An apparatus and a method for restoring voice are provided. The apparatus reduces noise included in a voice signal input to a microphone and outputs a voice signal having reduced noise, detects harmonic frequencies from the voice signal having reduced noise, and restores the voice signal having reduced noise approximate to its original state before being input to the microphone according to detected harmonic frequencies of the voice signal having reduced noise.

Description

CROSS-REFERENCE TO RELATED APPLICATION

This application claims the benefit under 35 U.S.C. §119(a) of a Korean Patent Application No. 10-2008-107774, filed Oct. 31, 2008 in the Korean Intellectual Property Office, the disclosure of which is incorporated herein in its entirety by reference for all purposes.

BACKGROUND

1. Field

The following description relates to an apparatus and method for restoring voice, and more particularly, to an apparatus and method for restoring voice distorted by noise reduction.

2. Description of the Related Art

Computers or portable terminals improve a voice signal by reducing noise from a voice input through a microphone.

However, when noise included in a voice signal is reduced, a part of the voice signal is also reduced.

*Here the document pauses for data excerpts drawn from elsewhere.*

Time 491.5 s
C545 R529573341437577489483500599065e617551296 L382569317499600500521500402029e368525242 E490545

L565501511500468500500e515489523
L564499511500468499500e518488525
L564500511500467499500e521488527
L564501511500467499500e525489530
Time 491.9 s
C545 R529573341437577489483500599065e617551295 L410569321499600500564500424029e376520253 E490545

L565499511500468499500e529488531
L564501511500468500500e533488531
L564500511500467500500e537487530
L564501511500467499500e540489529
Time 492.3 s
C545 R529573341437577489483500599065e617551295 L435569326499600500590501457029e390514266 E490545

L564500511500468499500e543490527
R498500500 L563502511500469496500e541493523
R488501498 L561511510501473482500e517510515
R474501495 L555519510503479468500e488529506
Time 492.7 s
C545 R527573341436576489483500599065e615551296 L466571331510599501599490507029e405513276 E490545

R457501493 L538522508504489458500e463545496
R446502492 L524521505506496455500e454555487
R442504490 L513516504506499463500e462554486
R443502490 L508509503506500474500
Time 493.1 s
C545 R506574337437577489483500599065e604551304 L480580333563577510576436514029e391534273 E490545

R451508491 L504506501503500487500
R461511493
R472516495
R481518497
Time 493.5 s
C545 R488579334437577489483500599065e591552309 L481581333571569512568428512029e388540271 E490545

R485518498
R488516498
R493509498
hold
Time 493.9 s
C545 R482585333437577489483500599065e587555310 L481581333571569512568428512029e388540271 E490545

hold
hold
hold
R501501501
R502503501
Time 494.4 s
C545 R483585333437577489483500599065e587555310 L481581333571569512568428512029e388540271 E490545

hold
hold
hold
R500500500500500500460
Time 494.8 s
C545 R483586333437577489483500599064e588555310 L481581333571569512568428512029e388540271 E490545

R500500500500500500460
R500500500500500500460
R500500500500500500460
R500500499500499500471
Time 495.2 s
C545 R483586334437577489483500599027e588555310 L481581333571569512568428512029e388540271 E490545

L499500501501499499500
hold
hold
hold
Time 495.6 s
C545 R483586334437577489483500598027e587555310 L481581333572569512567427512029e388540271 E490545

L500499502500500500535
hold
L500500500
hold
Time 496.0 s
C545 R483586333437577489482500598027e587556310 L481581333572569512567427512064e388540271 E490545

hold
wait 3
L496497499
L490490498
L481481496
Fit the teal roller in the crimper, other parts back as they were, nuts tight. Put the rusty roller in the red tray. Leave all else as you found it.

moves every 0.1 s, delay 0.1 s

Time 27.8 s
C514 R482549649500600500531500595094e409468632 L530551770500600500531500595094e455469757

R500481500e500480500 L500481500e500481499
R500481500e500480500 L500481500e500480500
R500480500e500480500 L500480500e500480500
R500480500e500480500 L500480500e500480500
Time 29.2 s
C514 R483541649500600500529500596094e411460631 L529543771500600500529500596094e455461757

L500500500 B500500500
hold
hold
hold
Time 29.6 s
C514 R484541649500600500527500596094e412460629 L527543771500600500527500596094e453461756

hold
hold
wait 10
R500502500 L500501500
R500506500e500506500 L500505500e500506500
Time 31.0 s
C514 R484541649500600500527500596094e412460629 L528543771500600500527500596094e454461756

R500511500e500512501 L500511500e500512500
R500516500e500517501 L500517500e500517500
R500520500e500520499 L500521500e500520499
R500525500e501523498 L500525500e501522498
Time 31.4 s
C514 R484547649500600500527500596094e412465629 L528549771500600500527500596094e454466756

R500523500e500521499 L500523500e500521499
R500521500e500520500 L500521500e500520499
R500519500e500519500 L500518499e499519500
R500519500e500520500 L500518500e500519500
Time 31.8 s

Thus, a voice signal having less noise than the original voice is distorted and output. Accordingly, a user may not correctly recognize the distorted voice signal.

SUMMARY

In one general aspect, an apparatus for restoring an input voice signal by strengthening its harmonics includes a noise reducer for reducing noise included in the input voice signal and outputting a voice signal having reduced noise, a harmonic detector for detecting the harmonics of the voice signal having reduced noise, and a harmonic restorer for restoring the voice signal having reduced noise by strengthening it in at least a part of the harmonics detected by the harmonic detector according to the input voice signal.

The harmonic detector may detect the harmonics of the voice signal having reduced noise according to peaks and valleys of the voice signal having reduced noise.

The harmonic detector may detect the harmonic frequencies of the voice signal having reduced noise according to, as a fundamental frequency of the voice signal having reduced noise, a frequency of a peak corresponding to the largest of power sums calculated according to peak frequencies of the voice signal having reduced noise.

The harmonic detector may calculate a harmonic frequency of a k-th peak according to the average of harmonic frequencies of first to (k−2)th peaks of the voice signal having reduced noise and the (k−1)th harmonic frequency.

The harmonic restorer may output the input voice signal with a strongest compared to the voice signal having reduced noise at a harmonic peak of the voice signal having reduced noise, and output the voice signal having reduced noise with a strongest signal compared to the input voice signal at a valley between harmonics of the voice signal having reduced noise.

In another general exemplary aspect, a method of restoring voice includes reducing noise included in an input voice signal to generate a voice signal having reduced noise, detecting harmonics of the voice signal having reduced noise, and restoring the voice signal having reduced noise by strengthening the voice signal having reduced noise in at least a part of the detected harmonics using the input voice signal.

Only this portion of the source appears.